Across the Lines: Science in Times of War and Peace


 History     Oct 20 2016 | 12:30 PM - 1:30 PM Social Science Tower, Room 777

A corpus of recent studies of early-modern science documents the connection between burgeoning knowledge production and the expansion of overseas empires. This work follows imperial geographies, exploring the circulation of practitioners, specimens, and ideas within French, Dutch, Spanish, or British imperial circuits. Mitchell looks both within and across the confines of empire to examine how scientific communication managed to thrive, in spite of anti-colonial resistance, imperial rivalries, and uncertain maritime traffic in the eighteenth century.

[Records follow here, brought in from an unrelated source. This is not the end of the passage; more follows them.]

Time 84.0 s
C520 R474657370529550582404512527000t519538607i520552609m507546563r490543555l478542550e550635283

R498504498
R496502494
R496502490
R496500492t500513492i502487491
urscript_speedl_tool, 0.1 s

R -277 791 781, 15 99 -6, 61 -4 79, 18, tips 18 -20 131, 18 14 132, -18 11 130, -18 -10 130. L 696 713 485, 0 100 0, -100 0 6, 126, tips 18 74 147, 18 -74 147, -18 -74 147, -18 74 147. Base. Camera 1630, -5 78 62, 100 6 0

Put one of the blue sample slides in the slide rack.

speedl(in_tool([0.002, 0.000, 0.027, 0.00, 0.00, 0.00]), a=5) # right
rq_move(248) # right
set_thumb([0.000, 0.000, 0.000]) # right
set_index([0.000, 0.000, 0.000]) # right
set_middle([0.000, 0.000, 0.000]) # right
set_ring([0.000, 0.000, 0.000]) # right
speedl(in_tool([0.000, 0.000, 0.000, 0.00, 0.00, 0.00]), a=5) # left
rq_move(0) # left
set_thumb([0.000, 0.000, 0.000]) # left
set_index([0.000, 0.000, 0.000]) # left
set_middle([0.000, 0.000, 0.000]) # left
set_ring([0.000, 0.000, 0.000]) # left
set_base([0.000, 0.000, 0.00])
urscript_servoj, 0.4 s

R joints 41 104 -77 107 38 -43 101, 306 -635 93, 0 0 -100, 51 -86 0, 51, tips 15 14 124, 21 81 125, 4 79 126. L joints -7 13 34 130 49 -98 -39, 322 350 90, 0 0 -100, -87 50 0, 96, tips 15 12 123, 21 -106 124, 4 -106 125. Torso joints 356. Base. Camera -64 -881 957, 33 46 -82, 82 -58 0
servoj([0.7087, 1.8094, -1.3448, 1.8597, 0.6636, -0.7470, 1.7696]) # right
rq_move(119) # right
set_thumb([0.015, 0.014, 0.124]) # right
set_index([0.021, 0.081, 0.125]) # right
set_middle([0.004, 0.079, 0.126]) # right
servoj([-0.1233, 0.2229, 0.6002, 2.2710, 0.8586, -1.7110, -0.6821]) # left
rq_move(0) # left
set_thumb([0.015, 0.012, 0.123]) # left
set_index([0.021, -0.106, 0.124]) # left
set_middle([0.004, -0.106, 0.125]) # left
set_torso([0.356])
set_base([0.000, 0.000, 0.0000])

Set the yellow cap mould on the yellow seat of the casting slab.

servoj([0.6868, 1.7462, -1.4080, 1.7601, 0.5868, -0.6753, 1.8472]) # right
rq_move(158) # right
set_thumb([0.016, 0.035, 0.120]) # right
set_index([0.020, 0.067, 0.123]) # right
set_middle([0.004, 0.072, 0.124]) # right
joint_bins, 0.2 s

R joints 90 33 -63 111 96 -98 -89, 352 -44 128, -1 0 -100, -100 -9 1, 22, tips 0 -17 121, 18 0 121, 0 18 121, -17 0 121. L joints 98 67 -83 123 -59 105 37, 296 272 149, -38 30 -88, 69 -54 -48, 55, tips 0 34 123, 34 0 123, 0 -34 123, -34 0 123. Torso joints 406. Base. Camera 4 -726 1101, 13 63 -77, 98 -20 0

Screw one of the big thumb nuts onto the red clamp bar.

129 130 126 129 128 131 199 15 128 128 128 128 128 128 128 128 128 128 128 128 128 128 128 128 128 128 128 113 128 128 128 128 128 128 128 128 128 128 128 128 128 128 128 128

This talk explains unpublished correspondence of Col. Robert Jacob Gordon, the last Dutch East India Company military commander at the Cape of Good Hope, to evaluate the content and chart the geographic extent of his scientific communication. Gordon was an avid naturalist who used his post as a launching pad for several significant expeditions in southern Africa. Mitchell seeks not to re-evaluate Gordon’s scientific contributions, which are well documented, but rather to reconstruct his network of correspondents in the Netherlands, England, Scotland, France, and the Austro-Hungarian empire. She will use Gordon’s wide-ranging interests to ask whether an “Empire of Letters” actively sought to claim new ground and establish clear lines of authority, intentionally seeking to traverse political allegiances or subvert political sovereignty.